I discovered Beat the Turtle Drum in my school library when I was in 3rd grade. I would read it, return it for something else, then check it out again. I thought Constance Greene was brilliant. At the end of the year I moved, and my new school's library didn't have it. By the time I came back, I was in 6th grade and reading other things. I think I missed a lot by reading it so young. I'm going to see if I can get a copy for our kids.

An aside: My dad turned me on to Stephen King when I was 13. When I was 15 my stepmother banished me because I asked to be excused from the table so I could go read the copy of Thinner that I had stashed in my purse.

Spring said...

Charlotte's Web. This was the first chapter book I read to myself when I was about seven and it's still one of my favorites. And I still cry.

I also devoured the Trixie Belden series when I was about ten. I used to climb a tree and read for hours. Good times. :)

I didn't read the Judy Blume, Anne of Green Gables, and Narnia books until I was older.

susiej said...

Laura Ingalls Wilder.

The Black Stallion Series (I've always loved Series)

Alexander Dumas- I wanted to be a Musketeer so bad. And Queen Margot-talk about impossible love.

At 12, I read LOTR, fell had for Aragorn and been a fantasy fan ever since.

Anonymous said...

Everyone here should take a look at Betsy Bird's poll of the Top 100 children's books, which she's running down as we speak at her blog, A Fuse #8 Production.

Jemi Fraser said...

Anne of Green Gables, The Hobbit & Nany Drew/Hardy Boys. :)

Elaine AM Smith said...

Do you still reread books up to 30 times? I thought that was only me.
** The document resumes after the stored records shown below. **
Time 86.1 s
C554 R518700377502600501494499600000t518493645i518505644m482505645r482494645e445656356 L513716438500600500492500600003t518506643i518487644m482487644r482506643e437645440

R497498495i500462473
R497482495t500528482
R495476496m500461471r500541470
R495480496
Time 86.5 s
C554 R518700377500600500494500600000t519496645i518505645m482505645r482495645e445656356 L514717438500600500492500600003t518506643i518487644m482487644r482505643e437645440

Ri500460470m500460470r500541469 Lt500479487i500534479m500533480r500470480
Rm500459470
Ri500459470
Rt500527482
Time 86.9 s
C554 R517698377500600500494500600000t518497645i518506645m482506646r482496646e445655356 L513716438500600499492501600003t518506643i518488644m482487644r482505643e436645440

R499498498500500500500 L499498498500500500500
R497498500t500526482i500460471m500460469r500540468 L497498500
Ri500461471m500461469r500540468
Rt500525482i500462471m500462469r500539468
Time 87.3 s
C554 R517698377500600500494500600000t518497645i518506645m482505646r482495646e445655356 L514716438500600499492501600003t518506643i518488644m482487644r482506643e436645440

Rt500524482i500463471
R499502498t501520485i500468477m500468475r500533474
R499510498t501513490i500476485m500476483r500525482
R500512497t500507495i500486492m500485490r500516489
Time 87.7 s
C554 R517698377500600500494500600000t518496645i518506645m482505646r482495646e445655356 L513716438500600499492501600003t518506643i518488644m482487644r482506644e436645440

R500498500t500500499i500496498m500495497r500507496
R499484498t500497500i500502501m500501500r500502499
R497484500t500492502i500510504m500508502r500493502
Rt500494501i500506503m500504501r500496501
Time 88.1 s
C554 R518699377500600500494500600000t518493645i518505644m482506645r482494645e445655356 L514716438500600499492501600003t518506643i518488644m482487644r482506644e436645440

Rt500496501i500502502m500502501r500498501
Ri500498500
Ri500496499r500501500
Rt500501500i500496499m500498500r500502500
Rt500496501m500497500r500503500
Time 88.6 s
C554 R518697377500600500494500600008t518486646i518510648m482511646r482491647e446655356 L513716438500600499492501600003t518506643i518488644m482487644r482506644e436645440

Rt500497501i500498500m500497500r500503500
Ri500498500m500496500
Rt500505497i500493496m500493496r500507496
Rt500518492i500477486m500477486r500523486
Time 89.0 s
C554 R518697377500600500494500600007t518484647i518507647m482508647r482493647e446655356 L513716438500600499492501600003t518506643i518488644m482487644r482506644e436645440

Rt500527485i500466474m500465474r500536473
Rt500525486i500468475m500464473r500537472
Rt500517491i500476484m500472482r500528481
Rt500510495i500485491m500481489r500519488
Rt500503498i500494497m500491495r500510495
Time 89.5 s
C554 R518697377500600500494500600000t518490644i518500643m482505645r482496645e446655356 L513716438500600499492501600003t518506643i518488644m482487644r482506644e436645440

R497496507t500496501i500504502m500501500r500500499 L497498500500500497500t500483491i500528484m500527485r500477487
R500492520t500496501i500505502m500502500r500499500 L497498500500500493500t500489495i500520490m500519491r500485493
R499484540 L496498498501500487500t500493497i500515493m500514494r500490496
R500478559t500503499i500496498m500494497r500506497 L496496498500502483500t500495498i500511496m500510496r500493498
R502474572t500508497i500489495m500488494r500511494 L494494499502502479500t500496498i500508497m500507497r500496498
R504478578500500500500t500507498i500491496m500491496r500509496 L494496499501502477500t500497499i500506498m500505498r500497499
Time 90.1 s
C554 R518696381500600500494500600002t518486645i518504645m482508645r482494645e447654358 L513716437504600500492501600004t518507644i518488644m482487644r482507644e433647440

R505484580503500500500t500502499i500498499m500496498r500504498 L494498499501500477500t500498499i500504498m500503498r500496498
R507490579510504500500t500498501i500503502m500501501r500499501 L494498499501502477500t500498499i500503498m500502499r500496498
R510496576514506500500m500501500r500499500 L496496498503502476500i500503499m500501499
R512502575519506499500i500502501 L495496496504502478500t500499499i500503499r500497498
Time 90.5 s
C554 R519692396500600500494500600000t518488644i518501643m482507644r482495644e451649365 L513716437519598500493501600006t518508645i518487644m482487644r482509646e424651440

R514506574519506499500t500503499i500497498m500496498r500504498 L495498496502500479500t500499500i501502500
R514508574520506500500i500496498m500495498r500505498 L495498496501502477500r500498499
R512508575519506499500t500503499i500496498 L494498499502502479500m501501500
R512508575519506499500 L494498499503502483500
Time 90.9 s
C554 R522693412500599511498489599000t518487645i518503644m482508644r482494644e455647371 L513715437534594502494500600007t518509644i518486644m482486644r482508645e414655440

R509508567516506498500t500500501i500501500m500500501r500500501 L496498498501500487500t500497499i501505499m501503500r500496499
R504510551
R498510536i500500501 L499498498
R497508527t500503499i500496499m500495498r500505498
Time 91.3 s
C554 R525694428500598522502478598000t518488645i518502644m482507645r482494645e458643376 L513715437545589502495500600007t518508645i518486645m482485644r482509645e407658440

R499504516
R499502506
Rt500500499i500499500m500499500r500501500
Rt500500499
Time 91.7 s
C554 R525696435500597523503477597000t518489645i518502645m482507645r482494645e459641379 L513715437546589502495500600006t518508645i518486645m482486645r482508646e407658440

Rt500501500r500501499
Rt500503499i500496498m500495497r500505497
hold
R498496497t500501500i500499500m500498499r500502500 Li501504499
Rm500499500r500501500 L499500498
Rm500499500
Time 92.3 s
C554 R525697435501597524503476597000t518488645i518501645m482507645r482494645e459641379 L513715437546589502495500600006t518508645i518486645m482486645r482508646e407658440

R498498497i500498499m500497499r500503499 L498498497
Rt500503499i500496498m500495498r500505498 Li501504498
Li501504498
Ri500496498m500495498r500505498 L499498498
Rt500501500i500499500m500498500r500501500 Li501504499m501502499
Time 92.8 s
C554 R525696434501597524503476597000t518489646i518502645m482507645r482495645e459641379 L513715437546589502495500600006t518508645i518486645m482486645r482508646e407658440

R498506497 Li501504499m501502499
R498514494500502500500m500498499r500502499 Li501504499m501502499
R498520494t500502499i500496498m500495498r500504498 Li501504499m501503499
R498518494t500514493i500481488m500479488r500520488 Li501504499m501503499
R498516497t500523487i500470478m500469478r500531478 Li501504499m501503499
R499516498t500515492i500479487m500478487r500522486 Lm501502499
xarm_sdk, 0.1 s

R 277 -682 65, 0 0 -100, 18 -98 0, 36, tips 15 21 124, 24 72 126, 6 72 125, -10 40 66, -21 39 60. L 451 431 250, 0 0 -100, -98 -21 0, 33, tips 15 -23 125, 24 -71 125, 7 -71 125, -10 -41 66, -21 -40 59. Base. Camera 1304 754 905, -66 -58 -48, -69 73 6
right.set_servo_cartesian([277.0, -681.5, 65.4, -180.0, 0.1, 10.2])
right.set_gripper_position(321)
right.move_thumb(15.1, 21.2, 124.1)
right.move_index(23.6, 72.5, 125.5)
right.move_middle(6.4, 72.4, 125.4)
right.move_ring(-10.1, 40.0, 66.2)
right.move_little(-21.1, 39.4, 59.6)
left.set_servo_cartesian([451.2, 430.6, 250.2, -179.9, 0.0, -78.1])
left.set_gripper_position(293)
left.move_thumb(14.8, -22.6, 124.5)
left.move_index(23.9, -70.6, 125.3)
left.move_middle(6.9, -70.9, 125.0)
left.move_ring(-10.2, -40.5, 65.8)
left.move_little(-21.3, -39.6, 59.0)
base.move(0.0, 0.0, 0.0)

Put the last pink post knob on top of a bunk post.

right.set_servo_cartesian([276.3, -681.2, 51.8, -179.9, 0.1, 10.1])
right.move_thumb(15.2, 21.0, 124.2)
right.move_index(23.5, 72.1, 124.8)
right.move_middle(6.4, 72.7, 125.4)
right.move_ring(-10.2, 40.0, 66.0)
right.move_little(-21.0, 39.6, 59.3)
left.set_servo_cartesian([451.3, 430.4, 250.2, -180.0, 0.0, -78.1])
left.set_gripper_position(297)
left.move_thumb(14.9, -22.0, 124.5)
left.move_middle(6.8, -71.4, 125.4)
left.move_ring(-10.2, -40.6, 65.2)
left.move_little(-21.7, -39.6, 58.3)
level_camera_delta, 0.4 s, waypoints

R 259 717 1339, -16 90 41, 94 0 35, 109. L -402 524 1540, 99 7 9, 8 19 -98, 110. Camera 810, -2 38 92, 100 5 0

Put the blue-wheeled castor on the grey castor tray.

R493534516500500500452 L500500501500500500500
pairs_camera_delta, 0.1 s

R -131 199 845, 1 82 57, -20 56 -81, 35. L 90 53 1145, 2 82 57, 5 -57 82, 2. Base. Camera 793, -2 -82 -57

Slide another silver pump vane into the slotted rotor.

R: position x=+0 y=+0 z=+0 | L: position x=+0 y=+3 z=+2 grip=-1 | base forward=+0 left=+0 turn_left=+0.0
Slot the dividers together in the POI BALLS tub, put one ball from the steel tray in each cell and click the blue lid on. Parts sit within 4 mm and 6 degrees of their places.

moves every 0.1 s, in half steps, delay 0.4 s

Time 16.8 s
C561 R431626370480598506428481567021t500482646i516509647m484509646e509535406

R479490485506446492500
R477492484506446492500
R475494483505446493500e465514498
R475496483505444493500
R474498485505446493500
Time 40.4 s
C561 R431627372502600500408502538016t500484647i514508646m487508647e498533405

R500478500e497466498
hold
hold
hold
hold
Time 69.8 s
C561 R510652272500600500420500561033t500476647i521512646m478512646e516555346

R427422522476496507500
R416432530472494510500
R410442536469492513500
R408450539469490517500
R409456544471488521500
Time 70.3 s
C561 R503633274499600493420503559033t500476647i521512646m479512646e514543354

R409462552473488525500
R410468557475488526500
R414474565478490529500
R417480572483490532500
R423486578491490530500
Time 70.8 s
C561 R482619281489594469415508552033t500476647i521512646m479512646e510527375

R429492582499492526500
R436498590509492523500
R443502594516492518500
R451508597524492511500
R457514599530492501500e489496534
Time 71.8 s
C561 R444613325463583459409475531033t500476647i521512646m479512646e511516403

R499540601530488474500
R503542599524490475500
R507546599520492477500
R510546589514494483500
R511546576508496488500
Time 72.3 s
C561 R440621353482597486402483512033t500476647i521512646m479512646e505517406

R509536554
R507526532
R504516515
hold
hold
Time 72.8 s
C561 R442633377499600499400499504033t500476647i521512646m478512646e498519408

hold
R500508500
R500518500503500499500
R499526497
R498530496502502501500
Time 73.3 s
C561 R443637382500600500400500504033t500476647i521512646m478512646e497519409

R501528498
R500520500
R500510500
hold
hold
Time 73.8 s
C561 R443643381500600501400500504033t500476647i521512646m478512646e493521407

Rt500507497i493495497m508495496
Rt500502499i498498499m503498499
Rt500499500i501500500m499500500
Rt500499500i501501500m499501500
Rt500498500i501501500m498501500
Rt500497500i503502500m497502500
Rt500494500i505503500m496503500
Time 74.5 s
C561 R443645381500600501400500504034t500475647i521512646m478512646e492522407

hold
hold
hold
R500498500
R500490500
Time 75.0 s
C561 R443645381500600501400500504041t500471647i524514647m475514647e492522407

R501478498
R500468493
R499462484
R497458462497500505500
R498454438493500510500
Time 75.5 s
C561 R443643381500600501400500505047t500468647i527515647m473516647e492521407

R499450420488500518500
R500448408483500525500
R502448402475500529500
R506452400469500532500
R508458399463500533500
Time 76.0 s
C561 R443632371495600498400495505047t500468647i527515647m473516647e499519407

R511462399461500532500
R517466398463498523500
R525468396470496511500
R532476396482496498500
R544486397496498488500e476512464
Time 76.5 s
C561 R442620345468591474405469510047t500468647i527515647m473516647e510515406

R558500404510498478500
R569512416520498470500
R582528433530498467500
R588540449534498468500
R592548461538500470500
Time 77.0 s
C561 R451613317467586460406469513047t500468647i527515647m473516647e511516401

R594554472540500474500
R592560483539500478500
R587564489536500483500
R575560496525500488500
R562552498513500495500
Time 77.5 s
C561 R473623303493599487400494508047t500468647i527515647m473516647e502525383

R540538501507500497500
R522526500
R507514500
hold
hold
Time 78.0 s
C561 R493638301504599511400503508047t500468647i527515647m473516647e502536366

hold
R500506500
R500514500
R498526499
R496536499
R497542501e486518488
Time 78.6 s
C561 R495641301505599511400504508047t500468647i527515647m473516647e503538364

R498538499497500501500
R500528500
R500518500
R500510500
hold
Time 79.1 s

I loved the books by Alexandre Dumas when I was young.

Made myself sick reading horror because one of my brothers had some BANNED books - you have to read those.

I was fascinated by the Famous Five and Secret Seven books, but even while I was reading my inner voice was sceptical: life never seemed that idyllic nor crime that easy to solve.

jenny milchman said...

THE HOUSE WITH A CLOCK IN ITS WALLS; WOLVES OF WILLOUGHBY CHASE; JENNIFER, HECATE, MACBETH, WILLIAM MCKINLEY, AND ME, ELIZABETH; MANDY; ESCAPE TO WITCH MOUNTAIN...

Tamsin Silver said...

My father read to me a lot as a kid. I loved the Madeline books and then the Narnia Chronicals were all I knew followed by A Wrinkle in Time and Alpha Centuri. But, once I reached a point where I picked out books on my own at the library I was addicted to Nancy Drew. I wanted to BE her! *sigh* Ah, the memories of those yellow hard cover books...(the old ones were small hard covers with yellow background with a glossy finish...I know b/c one of my ex-boyfriends bought me a few as a gift). :)

Mata said...

Loved, loved, loved Anne of Green Gables! Little House on the Prairie (read that when we moved to America and it was so American, I loved it but then I wanted to be white all American which was not going to happen :( ha ha ha) and I was carried away by Lord of the Rings and I never in my life read a Judy Blume book?

Rage said...

I loved the Fabulous Five, Boxcar Children, Charlie and the Chocolate Factory and the Chronicles of Narnia.

My all time favourite was Alice in Wonderland.

I never stopped loving Dr. Suess but I would never have admitted it then.